100k Requests with Java Virtual Threads

100k Requests with Java Virtual Threads

The Concurrency Conundrum: Why 100k Requests Break Traditional Java

For decades, Java has relied on the operating system's (OS) native threads, often called platform threads, to handle concurrent operations. When your web server receives a request, it typically dedicates one platform thread to process that request. This "thread-per-request" model is straightforward to program; you write blocking code as if it were synchronous, and the OS handles the context switching.
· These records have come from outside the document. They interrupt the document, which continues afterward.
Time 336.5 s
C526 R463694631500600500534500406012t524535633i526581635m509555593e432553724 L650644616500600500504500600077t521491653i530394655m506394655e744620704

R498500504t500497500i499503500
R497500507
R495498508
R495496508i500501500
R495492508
The Hidden Cost of Platform Threads

While simple, this model has a significant drawback: platform threads are expensive. Each platform thread consumes a substantial amount of OS memory (often 1–2MB for its stack alone), and switching between them involves a context switch at the OS level, which is a CPU-intensive operation.
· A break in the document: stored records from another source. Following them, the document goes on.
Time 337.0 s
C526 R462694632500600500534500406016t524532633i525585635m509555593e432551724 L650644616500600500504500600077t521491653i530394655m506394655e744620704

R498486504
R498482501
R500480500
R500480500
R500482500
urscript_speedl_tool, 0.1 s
Imagine trying to handle 100,000 concurrent requests with this model. You'd need 100,000 platform threads. This would quickly lead to:

  • Memory Exhaustion: Your application would demand hundreds of gigabytes of RAM just for thread stacks, which is simply unfeasible for most servers.
  • CPU Overload: The OS would spend an inordinate amount of time context switching between threads, leaving little CPU power for actual business logic.
  • Degraded Performance: Even if your system didn't crash, throughput would plummet as overhead dominates.

To mitigate this, developers often resort to complex asynchronous programming models (like reactive programming with Project Reactor or RxJava) or event-driven architectures. While powerful, these approaches introduce significant complexity, making code harder to read, debug, and maintain. You swap the simplicity of blocking code for the challenges of non-blocking callbacks and reactive streams.

Enter Java Virtual Threads

This is where Java Virtual Threads, introduced as a preview feature in Java 19 (Project Loom) and made permanent in Java 21, revolutionize concurrency. They offer a new paradigm that combines the programming simplicity of the "thread-per-request" model with the scalability of asynchronous designs. Essentially, they allow you to write simple, blocking code that can still handle an enormous number of concurrent operations without the overhead of traditional platform threads.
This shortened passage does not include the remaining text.